In 1996, a federal Department of Justice official appearing before the Standing Committee of Justice and Legal Affairs stated that commercial child sex tourism is an international crime of universal jurisdiction. As a result, Canada would be fully entitled under international law to prosecute its nationals for that crime wherever it took place.
The validity of Canada’s extraterritorial child sex tourism legislation has only grown stronger with the passage of time.
By 2000, approximately twenty-three countries had adopted extraterritorial child sex offender laws. Today, the number of countries that have done so has doubled to approximately fifty. Prosecutions under those laws for both commercial and non-commercial child sexual exploitation continue to grow.
To date, 191 countries have ratified the U.N. Convention on the Rights of the Child, committing to take action to protect children from all forms of sexual exploitation. This international treaty is just one of several statements by the international community that child sexual exploitation is universally condemned.
A detailed analysis of this evidence of the state of customary international law on extraterritorial criminal responsibility for child sex offences is currently underway at the University of British Columbia. The findings of the UBC Human Trafficking Working Group will be released within the year.
Towards Active Enforcement
Research shows that general deterrence in criminal law is largely driven by the extent to which a given law is enforced. The likelihood of being charged deters would-be offenders.
Unfortunately, because Canada’s approach to enforcing its extraterritorial child sex offender law has been passive, it is likely not deterring child sex offenders from travelling overseas to seek out victims.
Donald Bakker, the only individual convicted to date under our law, was initially being investigated for abusing prostitutes in the Vancouver area. It was by chance that a police search discovered evidence of his abuse of children overseas and led to charges for those allegations.
Similarly, charges laid in February against Armand Huard and Denis Rochefort of Quebec City under our extraterritorial child sex offender law only took place after the Government of Haiti contacted United Nations officials about allegations that the aid workers were sexually abusing orphans. It was only at that point that the RCMP and Sûreté du Québec got involved.
Unlike Australia and the United States which actively employ liaison officers in child sex tourism hotspots to facilitate investigations and cooperate with local authorities, Canada’s RCMP liaison officer program does not appear to have a pro-active mandate to enforce our extraterritorial child sex offender law. That needs to change, beginning with a focus on Southeast Asia.
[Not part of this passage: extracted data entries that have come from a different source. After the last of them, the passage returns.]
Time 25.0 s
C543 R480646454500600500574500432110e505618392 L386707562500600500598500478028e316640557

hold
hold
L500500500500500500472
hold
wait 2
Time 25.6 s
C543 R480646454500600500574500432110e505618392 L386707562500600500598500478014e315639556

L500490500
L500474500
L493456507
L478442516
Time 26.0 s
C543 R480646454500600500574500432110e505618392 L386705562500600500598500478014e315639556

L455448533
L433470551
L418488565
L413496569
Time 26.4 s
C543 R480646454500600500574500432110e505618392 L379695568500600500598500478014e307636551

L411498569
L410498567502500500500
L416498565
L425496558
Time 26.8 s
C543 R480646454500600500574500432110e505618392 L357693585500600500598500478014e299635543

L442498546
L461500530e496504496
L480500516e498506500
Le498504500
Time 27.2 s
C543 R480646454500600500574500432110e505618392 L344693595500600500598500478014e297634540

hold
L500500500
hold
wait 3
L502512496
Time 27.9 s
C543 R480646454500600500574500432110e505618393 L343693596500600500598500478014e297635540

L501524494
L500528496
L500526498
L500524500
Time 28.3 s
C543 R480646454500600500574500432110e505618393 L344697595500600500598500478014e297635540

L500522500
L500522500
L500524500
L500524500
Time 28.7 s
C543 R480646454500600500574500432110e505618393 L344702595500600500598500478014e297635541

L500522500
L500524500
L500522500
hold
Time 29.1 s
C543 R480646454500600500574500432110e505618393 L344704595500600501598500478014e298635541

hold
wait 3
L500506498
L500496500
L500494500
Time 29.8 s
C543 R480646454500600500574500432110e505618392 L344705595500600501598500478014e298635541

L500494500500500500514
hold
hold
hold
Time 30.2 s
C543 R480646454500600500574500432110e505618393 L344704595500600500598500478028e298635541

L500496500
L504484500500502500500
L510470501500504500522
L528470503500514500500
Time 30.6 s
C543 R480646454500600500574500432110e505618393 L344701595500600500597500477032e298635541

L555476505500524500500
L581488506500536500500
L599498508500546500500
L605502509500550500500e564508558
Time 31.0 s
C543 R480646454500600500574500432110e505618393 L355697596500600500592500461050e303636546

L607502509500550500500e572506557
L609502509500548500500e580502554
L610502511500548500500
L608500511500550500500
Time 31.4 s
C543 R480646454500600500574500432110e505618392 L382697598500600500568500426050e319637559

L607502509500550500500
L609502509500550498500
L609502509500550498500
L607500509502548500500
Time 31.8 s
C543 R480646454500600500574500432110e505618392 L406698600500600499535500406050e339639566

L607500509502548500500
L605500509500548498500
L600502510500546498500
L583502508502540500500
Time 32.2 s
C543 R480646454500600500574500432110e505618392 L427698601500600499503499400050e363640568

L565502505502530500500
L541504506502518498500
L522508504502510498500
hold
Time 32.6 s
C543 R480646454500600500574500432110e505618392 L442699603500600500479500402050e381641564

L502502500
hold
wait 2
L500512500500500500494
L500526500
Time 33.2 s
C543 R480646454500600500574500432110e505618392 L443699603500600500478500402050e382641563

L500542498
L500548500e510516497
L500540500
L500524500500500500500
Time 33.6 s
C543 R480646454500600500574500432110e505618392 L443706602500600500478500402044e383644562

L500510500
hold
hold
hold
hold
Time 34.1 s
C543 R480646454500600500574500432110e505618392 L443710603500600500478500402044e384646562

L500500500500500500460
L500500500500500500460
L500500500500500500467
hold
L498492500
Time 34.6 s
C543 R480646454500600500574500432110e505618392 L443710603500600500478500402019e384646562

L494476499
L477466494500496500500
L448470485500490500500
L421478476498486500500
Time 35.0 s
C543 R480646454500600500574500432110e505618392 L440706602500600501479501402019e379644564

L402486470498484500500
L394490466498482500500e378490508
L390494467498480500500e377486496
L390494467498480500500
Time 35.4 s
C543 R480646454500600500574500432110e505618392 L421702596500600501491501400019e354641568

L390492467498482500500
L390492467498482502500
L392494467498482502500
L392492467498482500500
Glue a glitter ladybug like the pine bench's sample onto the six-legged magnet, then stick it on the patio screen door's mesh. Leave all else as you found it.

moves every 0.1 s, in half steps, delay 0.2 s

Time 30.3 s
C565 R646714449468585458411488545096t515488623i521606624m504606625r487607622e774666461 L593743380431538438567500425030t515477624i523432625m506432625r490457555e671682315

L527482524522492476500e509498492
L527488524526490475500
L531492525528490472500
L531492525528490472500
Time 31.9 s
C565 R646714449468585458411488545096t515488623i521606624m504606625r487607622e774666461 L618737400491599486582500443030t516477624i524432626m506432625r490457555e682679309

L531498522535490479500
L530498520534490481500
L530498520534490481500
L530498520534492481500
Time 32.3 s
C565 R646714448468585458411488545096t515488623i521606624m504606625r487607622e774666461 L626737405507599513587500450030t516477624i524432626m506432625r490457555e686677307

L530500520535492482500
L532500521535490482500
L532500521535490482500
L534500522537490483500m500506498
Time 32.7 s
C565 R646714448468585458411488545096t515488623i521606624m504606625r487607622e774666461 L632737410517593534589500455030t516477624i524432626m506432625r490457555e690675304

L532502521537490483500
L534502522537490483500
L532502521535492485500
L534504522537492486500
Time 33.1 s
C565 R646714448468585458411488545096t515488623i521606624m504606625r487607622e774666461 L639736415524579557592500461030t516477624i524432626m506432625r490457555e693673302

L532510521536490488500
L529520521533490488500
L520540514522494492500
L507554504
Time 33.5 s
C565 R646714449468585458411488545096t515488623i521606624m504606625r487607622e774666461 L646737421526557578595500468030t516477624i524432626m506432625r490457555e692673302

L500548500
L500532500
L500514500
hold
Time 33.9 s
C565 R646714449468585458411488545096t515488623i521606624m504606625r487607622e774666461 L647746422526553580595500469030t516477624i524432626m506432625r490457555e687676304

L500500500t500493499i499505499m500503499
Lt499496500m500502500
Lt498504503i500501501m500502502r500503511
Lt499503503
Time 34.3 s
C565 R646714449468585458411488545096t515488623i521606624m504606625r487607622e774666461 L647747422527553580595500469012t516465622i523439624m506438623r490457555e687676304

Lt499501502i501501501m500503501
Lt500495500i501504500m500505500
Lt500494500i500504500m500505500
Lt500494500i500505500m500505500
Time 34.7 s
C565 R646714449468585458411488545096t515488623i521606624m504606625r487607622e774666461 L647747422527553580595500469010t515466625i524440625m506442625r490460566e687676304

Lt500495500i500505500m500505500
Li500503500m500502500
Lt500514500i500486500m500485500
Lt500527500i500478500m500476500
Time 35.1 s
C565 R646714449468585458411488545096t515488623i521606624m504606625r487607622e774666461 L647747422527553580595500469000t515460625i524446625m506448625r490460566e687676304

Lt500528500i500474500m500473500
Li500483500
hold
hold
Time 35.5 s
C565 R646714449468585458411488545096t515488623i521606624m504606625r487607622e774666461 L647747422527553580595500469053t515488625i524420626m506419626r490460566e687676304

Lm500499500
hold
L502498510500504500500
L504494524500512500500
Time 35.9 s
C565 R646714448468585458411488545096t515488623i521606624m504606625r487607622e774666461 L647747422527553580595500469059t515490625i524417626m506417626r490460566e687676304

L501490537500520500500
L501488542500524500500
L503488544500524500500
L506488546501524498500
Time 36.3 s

Committing to Combat Child Sex Exploitation Abroad
As Canadians, we view ourselves as good global citizens. Unfortunately, at the moment we are contributing more to the global problem of child sexual exploitation than we are to the solution. We need to start with addressing the serious harm that some Canadians are causing by sexually exploiting children in developing countries.
Our extraterritorial child sex offender law is sound under international law. Prosecutors should not hesitate to lay charges where sufficient evidence exists. What is needed is a deliberate policy-shift towards actively enforcing this law, together with a commitment of law enforcement resources to make that a reality.
Benjamin Perrin is assistant professor at the UBC’s faculty of law and is a faculty associate at the Liu Institute for Global Issues. He is a member of the Law Society of Upper Canada and founder of The Future Group, a non-governmental organization that combats human trafficking and child sex tourism.